The attempt to map the damagereports data to specific station id's failed, so we had to delete our initially planned treechart and replace it with a less sophisticated linechart. At first we thought that the mapping would be possible for some of the stations, but as it turned out, the damagereports could just be mapped to a specific mechanic.
We spent quite a while developing and working on a bundled edges algorithm. While developing this algorithm, we found out, that our algorithm would just apply in a static way. To solve a problem of this weight dynamically we just had to less time.
Implementation
The Map-View
At the moment we've got an interactive map which shows us all the citybike stations. If you click on a station the lines between stations are drawn. These lines represent the trafficamount (represented through the
line thickness) among the stations. The terminals coloured circles illustrate the total amount of traffic at the stations. If the circle is bigger there is more traffic, if the circle is
smaller there is less traffic. The panel on the right, gives us some developer information about the dataset and will be replaced with the charts. Also it's possible to select more than
one station, this is important for our comparable charts, which will be added at a later point. To select more than one station you have to press the "CRTL"-key and hold it while clicking on a station.
The Bubblechart-View
The Bubble-Chart gets the stations-ID from the clickable map, depending on which station is selected. It shows the correlation between incoming and outgoing rides, as well as the entire usage for the chosen stations. It is also possible to see the incoming and outgoing rides for specific months through the slider under the chart. This will also change the x- and y- axis's range. The color of the bubbles are dependent of their districts and the size of the entire usage. If two stations have the same color, then they're in the same district. Also there is a mouseover-effect to see a tooltip which holds the specific details.
The Histogram-View
The histogram is a little trimmed version of the initially planned scatterplot, which should've shown the correlations between the kilometers of a driven route related to the time needed. However the bins of the histogram ( on the x-axis) are the minutes spent on the bike per ride. The y-axis shows us the amount of rides with this specific loan duration. Like the bubblechart, the histogram is affected by the month-picker. So we can look at the driven time durations for a specific month or just for the summer month.
The LineChart-View
The line chart is also affected by the monthpicker and shows the annual progress of the damage-report amounts. With this view, we'd like to point out the most common damage reports in the city bike service and in which month they appear.
TIME FOR A LIVE DEMO
Results and Analysis
The result is an interactive dashboard with different views and navigation.
The views:
Map
Bubblechart
Histogram
Linechart
Although the dashboard is working quite well, each view has some weaknesses.
The map is sometimes a little laggy and overlay colours could confuse the user a little bit.
By drawing lines from a selected station to every other station the user has to zoom in and out to get an idea about the traffic. The month slider doesn't interact with the map.
The Bubblechart is a good tool to compare the inbound and outbound frequency for some stations.

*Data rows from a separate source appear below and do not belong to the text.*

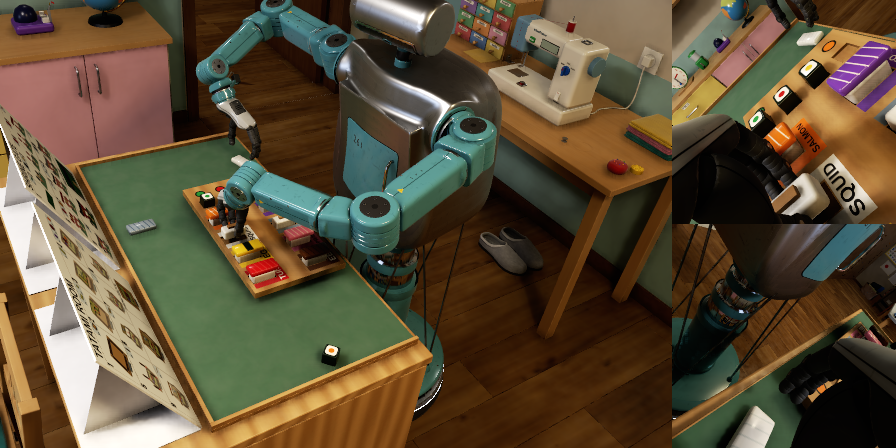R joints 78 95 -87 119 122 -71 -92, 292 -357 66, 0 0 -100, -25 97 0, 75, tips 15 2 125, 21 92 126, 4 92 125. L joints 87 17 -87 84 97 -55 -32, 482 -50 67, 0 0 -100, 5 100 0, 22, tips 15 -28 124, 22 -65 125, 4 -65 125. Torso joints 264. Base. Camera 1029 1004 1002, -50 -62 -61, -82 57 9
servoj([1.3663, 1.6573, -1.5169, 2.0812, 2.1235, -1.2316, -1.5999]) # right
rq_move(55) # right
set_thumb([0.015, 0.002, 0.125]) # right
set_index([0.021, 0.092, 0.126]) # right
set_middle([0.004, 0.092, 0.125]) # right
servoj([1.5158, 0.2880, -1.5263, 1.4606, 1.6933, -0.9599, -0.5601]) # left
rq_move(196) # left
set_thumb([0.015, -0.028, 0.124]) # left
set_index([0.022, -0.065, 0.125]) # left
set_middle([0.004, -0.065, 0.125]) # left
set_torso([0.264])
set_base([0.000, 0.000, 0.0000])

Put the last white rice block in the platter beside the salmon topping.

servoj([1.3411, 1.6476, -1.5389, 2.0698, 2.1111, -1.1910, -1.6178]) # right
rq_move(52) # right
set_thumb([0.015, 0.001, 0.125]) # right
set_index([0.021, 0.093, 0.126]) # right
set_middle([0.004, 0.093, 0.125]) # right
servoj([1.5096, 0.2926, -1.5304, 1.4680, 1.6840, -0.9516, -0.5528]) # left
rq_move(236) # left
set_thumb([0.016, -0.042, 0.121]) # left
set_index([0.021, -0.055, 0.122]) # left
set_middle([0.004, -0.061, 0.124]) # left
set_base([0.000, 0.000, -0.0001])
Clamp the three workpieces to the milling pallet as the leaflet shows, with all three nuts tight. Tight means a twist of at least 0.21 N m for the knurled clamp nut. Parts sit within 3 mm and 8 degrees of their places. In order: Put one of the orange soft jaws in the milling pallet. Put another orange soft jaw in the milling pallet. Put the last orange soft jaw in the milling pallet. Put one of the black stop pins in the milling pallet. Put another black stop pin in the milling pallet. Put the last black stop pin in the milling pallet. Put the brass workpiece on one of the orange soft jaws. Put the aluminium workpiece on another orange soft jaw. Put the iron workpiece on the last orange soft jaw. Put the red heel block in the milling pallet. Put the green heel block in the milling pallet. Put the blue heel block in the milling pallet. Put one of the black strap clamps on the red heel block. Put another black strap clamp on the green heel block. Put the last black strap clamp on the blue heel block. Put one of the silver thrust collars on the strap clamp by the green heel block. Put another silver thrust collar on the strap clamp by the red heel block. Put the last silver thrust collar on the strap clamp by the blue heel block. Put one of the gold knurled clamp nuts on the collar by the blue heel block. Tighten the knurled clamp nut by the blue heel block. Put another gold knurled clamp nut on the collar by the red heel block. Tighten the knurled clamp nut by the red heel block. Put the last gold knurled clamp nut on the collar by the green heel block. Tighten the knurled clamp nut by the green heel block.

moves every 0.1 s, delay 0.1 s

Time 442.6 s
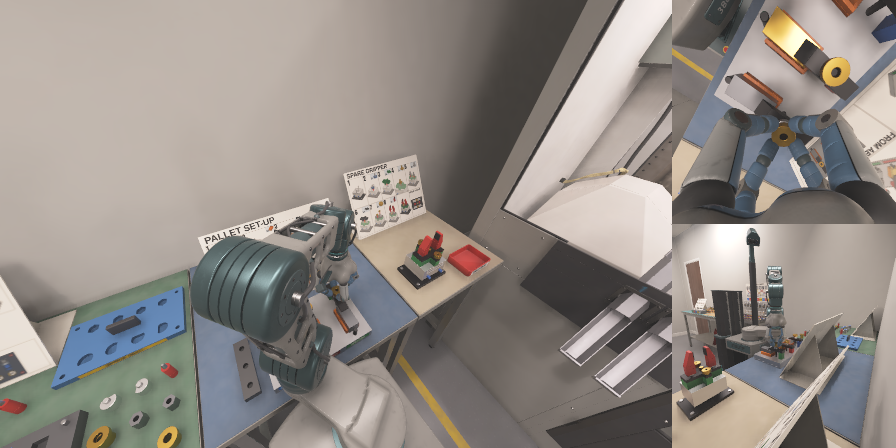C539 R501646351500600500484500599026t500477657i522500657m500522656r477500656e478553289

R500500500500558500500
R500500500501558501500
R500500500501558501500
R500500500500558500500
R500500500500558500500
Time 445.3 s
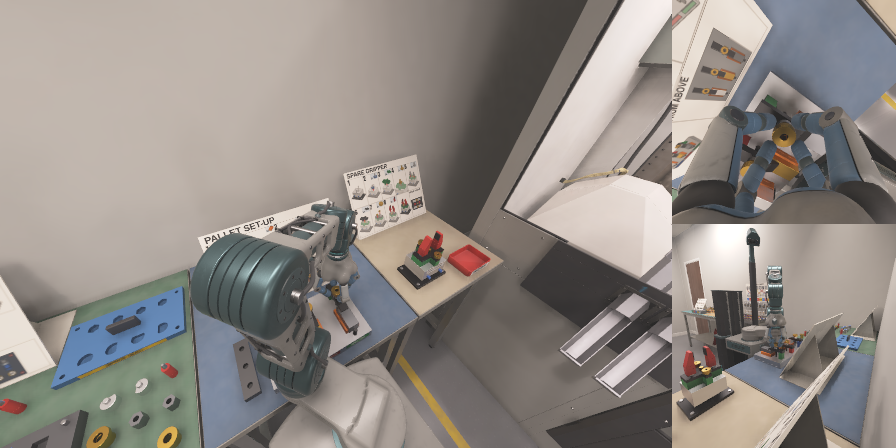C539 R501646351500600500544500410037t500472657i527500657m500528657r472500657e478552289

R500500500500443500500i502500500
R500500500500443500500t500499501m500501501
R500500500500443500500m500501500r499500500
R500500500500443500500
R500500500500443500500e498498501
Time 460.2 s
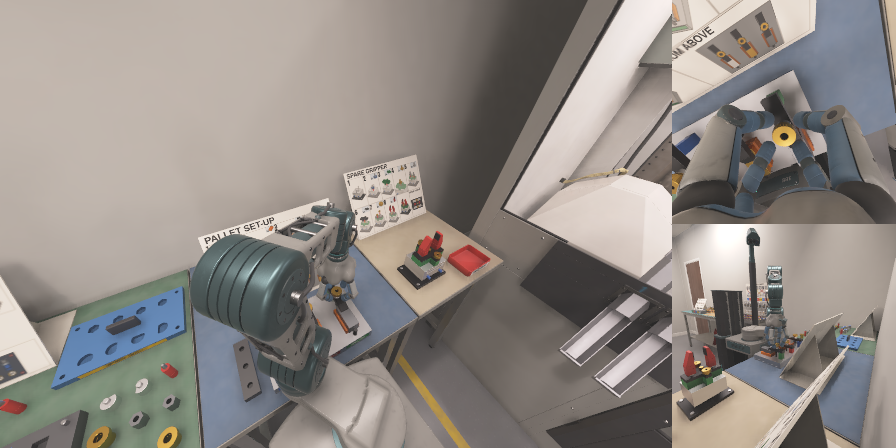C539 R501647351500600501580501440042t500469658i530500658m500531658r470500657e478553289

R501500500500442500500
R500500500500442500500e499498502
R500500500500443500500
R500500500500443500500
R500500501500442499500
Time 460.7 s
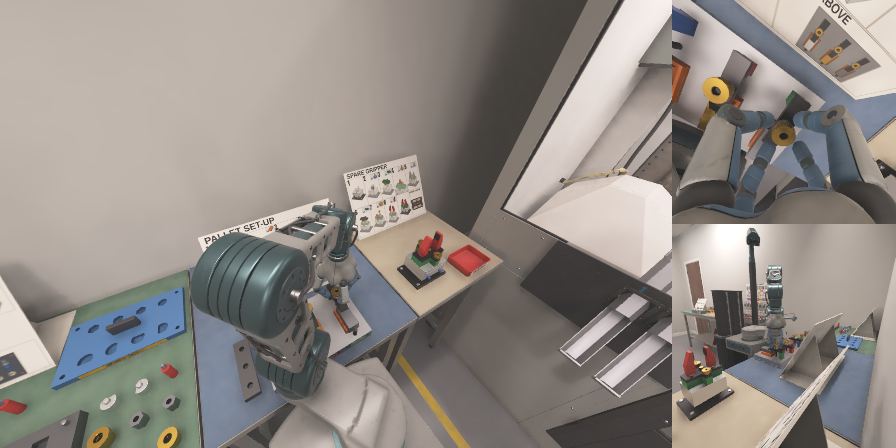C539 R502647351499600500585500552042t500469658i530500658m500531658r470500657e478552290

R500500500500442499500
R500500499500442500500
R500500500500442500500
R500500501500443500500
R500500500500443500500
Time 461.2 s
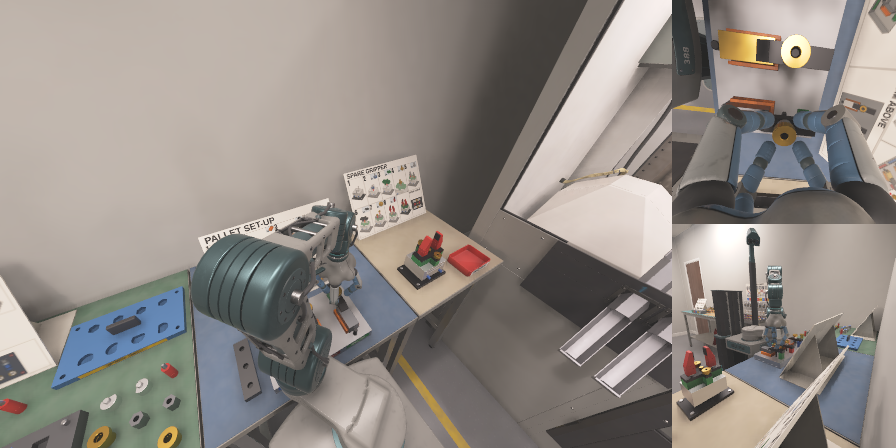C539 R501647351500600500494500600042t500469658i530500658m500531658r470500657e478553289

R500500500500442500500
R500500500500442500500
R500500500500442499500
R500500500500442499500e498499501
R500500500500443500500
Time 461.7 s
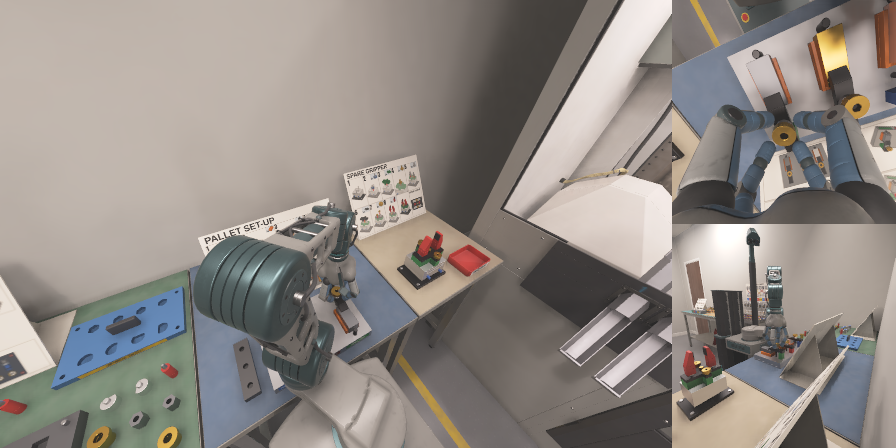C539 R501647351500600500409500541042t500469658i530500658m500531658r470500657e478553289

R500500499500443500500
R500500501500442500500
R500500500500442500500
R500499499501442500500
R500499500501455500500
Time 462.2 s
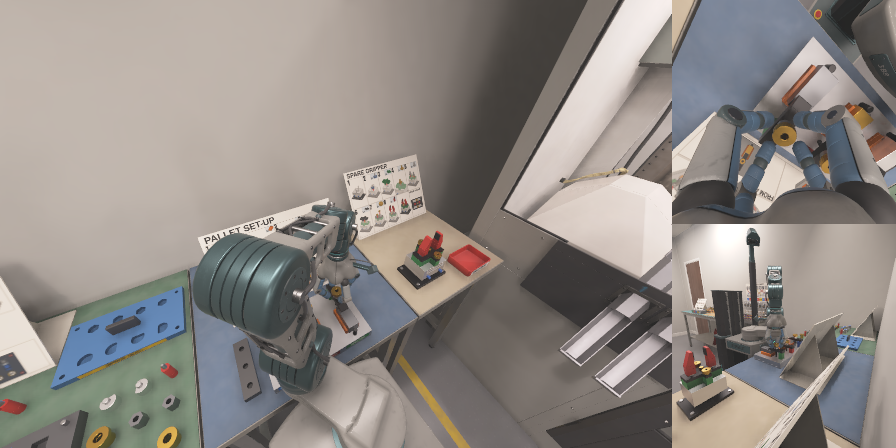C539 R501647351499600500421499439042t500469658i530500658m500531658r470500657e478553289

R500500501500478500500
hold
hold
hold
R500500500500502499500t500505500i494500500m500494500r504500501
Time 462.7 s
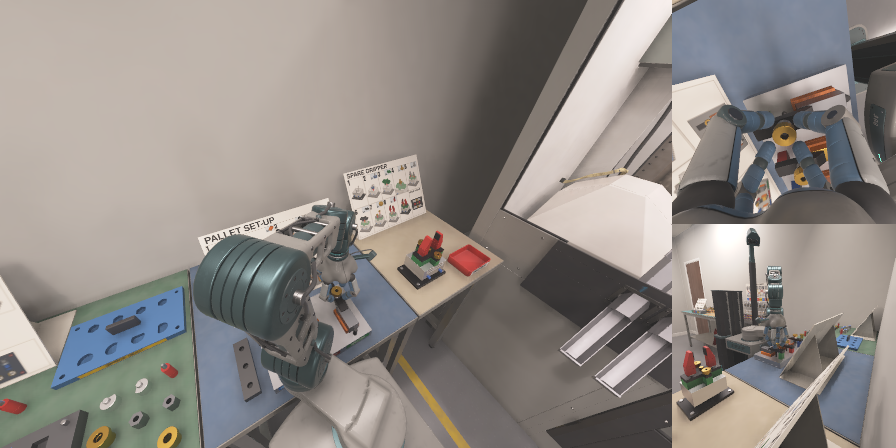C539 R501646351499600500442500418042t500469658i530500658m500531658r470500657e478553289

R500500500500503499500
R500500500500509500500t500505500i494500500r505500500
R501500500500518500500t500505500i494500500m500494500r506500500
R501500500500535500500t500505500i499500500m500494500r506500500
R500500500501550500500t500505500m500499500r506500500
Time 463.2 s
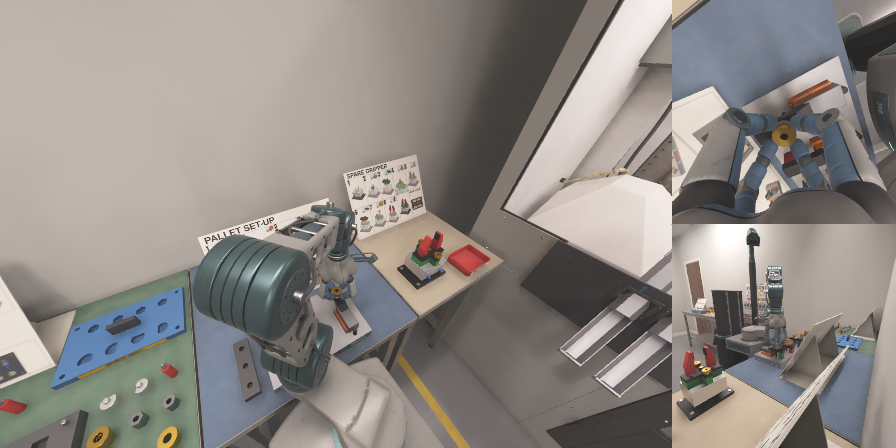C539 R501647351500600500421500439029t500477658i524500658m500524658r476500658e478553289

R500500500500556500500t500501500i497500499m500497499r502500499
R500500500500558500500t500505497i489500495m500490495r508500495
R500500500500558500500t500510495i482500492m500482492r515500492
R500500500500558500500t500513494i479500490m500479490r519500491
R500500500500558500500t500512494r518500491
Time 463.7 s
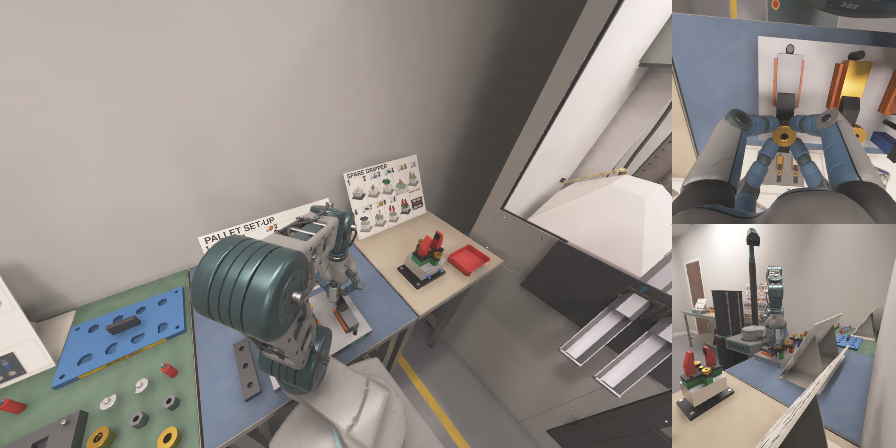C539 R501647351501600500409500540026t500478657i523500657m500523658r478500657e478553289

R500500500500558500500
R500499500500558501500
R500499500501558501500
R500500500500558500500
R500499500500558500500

Unfortunately, we weren't able to fix the axis and as a result the bubbles are jumping around.
The Historgram shows the amount of bike rides of a specific time duration.
We had problems with the axis as well.
The damage linechart gives information about the damage amount at specific months.
Because the damage report dataset is very hard to handle, we had to fix the types of the damages.
In the dataset there are too many different damage types to let the user pick from.
The general application could use some performance fixing and refactoring. At the moment the application runs in FireFox but we haven't tested other modern browsers yet.